And G!d says: “After you are all wrung out from that amends making and accountability-having, go out into your backyard and build yourself a fort. And be sure to invite all your friends to join you in your backyard fort for food and merriment because that is how you make the community continue after all that hard work."

And G!d says: “And make your fort enclosed enough to feel cozy, but keep one side open, so that all who pass by know that they are welcome. Even the roof must be thin enough to invite the evening sky to dine with you, the openings in the branches that cover you wide enough for stars to fall through. There  are too many among us who are made unwelcome - not just in the inhospitable corners of the world, but in our own towns, our own neighborhoods, on our own blocks. You may even know their names. Invite them.”

Ritual for Sukkot

Find one person with whom you made repairs over the ten days. Invite them to your fort, if you made one - to your house, if you didn’t. Prepare a meal for them, with your own hands, in whatever form that takes - digging the potatoes yourself, or opening the box. Serve your guest. Offer them the best you have. Say: welcome. Say: thank you. Say: this is only the beginning. Celebrate the work of connection and repair. 

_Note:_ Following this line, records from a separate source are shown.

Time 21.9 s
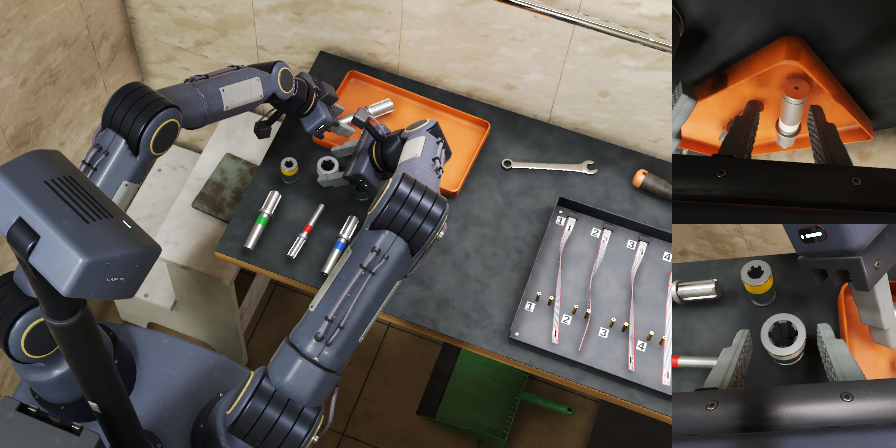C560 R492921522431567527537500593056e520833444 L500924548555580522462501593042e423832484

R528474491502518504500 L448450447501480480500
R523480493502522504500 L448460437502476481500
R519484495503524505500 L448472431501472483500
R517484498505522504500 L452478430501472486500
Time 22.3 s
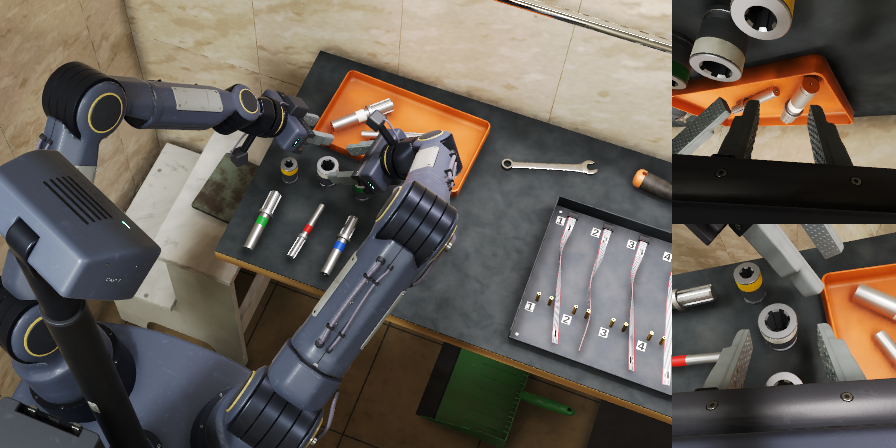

And G!d says: But nothing holds forever. The branches over your head will wither; grass under your feet will die of thirst and cold; you will unbolt these frames and fold the canvas walls. Even the bedrock beneath you holds molten memories of liquidity. Bottle the warmth of these cooling nights, of friends around the table, of candlelight, of wine, woodsmoke and holy tunes. You will need to drink from it soon enough.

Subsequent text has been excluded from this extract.